In this too-slick, overly packaged world, I’m perversely attracted by names of companies that have a kind of pleasant clunkiness or strangeness about them.  When my work recently required me to go through names of past and potential clients of a large service business, I felt almost as if I were mining ore.

Some organizations had names that piqued my curiosity virtually without trying. The California Reptile Company was one of these, as was the Hypnotism Training Institute.  Other names had to shout a bit more for attention, but still succeeded in getting it—viz. the Drinkers Hall of Fame.

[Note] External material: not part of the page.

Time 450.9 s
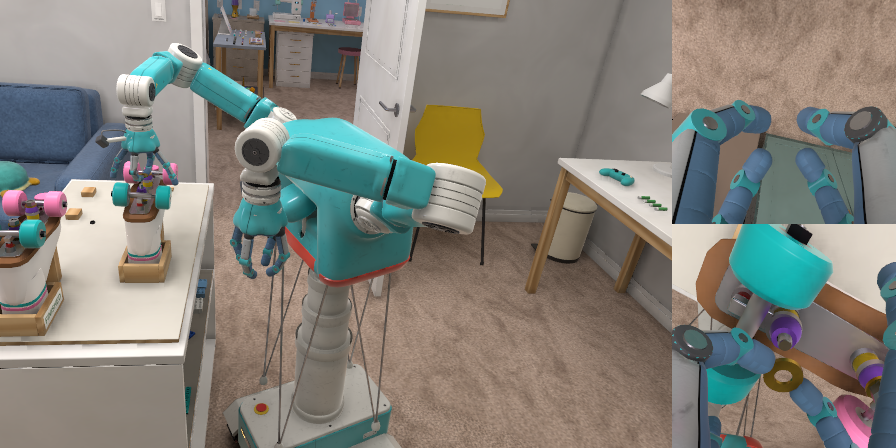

Certain names achieve appropriateness in apparently accidental or serendipitous ways. Steadfast Tire may not be glamorous, but it sure sounds like the sort of thing I’d want under my family car on wet pavement.  And whether or not they’d consent to take deposits from outsiders, First Presbyterian Bank certainly has a reassuring ring of probity.

Of course, it’s in the nature of the serendipitous to also sometimes work in less desirable directions.  Take Sonnet Tool & Supply.  Of the mechanics I’ve met, I can’t picture many who would rush out to buy a wrench named after this form of poetry.  As for the Bear Tanning Salon, am I the only one who has trouble envisioning much of a market among bears for indoor suntanning facilities?

One name that may just need to be savored for a moment from a Zen perspective is Reliable Decorating and Parade.

For that matter, what is anybody to make of the Yun-Katz Tortilla Factory?  At best, a case of severe ethnic identity crisis?